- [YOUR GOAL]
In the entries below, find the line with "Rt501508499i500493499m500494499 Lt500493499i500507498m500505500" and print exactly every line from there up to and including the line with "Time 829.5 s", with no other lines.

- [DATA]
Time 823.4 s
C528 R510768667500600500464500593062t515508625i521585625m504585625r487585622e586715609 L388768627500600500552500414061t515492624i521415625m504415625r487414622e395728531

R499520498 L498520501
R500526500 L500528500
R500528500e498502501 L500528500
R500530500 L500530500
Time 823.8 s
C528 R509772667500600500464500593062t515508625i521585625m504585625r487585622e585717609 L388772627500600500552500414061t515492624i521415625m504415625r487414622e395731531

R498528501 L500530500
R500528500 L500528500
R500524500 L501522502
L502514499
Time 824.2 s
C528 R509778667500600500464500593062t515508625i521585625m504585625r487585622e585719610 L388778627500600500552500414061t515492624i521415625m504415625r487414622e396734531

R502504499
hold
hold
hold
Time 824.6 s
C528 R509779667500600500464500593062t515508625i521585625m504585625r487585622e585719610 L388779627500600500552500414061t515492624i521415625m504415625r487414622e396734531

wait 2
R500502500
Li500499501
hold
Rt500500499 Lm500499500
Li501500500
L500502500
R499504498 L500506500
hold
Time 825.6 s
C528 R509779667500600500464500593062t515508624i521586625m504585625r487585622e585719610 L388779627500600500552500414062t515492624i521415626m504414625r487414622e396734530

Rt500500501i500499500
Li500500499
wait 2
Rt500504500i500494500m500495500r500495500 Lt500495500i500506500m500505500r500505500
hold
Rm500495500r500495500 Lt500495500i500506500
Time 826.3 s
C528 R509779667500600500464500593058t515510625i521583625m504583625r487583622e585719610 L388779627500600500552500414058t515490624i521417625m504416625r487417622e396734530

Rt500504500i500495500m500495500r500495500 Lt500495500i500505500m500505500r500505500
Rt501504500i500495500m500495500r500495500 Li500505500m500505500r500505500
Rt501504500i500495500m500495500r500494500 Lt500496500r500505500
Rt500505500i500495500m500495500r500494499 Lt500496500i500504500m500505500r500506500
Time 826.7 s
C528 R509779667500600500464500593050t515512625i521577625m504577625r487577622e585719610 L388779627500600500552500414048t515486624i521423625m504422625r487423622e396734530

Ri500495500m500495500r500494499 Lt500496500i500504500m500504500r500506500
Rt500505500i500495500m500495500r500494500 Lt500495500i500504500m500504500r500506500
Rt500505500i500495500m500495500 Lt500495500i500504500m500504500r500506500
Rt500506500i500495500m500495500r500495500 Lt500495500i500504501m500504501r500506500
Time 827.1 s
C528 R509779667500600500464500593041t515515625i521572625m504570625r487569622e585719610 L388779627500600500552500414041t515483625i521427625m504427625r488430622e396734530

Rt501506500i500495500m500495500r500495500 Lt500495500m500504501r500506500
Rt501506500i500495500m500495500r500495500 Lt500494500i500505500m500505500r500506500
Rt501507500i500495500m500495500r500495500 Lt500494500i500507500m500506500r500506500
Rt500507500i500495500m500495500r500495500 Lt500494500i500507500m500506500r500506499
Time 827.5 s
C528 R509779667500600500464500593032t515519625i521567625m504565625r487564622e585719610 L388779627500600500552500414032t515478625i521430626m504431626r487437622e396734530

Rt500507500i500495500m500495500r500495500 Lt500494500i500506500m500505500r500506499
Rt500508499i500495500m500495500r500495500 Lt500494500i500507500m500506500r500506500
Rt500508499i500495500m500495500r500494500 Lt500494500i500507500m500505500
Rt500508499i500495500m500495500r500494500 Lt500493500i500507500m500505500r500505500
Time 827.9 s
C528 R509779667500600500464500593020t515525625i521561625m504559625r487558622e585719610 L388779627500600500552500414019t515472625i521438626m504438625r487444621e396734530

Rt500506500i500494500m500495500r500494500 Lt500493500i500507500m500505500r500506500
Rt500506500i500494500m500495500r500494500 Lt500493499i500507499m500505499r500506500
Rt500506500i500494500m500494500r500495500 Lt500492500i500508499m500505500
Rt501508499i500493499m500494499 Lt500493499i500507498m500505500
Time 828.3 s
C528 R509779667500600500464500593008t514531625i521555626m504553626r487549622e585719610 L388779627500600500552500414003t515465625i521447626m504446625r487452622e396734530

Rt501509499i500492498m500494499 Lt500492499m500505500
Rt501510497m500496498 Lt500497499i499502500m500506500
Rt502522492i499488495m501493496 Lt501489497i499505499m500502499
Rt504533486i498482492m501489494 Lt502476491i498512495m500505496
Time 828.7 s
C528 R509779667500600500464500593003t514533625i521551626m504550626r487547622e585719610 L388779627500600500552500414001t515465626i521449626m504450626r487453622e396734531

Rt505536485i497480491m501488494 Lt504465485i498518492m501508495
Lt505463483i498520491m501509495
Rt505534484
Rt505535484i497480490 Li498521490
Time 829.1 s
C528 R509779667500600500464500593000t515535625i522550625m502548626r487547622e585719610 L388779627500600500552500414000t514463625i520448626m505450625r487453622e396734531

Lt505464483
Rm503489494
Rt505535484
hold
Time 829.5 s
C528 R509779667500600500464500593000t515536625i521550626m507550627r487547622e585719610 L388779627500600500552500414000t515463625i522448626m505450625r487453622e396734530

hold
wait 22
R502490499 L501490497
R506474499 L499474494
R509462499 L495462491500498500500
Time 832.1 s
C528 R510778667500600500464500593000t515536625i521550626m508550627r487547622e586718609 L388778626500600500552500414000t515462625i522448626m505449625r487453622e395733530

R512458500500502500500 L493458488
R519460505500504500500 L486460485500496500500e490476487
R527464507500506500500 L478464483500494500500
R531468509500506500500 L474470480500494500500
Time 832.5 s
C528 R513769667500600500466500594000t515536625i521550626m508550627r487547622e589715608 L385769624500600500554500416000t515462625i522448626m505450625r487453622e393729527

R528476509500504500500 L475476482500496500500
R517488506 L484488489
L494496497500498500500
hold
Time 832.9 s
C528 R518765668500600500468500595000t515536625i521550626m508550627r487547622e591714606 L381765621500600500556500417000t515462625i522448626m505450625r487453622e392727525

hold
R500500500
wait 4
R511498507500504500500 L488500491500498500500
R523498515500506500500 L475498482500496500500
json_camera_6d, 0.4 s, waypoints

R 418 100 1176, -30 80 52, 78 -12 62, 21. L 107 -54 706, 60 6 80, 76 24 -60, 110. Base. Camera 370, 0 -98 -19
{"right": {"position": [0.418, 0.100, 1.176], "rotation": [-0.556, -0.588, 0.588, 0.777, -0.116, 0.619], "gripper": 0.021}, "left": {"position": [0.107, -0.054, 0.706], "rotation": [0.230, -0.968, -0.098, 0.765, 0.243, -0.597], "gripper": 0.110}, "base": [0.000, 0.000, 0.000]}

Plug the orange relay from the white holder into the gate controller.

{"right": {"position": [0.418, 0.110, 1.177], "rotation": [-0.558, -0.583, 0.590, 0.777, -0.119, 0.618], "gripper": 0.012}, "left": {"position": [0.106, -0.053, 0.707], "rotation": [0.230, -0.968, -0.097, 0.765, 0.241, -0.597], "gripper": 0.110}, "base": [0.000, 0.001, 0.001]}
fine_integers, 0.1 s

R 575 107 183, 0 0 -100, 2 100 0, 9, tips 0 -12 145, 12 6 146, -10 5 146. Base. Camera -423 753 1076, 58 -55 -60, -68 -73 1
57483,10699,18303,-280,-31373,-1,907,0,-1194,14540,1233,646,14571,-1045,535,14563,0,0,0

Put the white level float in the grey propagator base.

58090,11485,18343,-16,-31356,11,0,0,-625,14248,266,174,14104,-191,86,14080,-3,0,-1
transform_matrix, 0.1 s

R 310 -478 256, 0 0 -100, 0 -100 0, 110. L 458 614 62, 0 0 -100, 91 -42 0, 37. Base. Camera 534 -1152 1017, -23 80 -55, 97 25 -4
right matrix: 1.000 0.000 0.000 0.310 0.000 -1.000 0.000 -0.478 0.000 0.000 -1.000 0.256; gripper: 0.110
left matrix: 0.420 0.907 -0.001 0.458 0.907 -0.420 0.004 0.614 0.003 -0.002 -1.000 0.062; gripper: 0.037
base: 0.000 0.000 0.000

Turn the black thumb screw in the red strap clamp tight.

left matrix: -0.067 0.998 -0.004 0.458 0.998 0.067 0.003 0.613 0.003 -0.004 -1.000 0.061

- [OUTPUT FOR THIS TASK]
Rt501508499i500493499m500494499 Lt500493499i500507498m500505500
Time 828.3 s
C528 R509779667500600500464500593008t514531625i521555626m504553626r487549622e585719610 L388779627500600500552500414003t515465625i521447626m504446625r487452622e396734530

Rt501509499i500492498m500494499 Lt500492499m500505500
Rt501510497m500496498 Lt500497499i499502500m500506500
Rt502522492i499488495m501493496 Lt501489497i499505499m500502499
Rt504533486i498482492m501489494 Lt502476491i498512495m500505496
Time 828.7 s
C528 R509779667500600500464500593003t514533625i521551626m504550626r487547622e585719610 L388779627500600500552500414001t515465626i521449626m504450626r487453622e396734531

Rt505536485i497480491m501488494 Lt504465485i498518492m501508495
Lt505463483i498520491m501509495
Rt505534484
Rt505535484i497480490 Li498521490
Time 829.1 s
C528 R509779667500600500464500593000t515535625i522550625m502548626r487547622e585719610 L388779627500600500552500414000t514463625i520448626m505450625r487453622e396734531

Lt505464483
Rm503489494
Rt505535484
hold
Time 829.5 s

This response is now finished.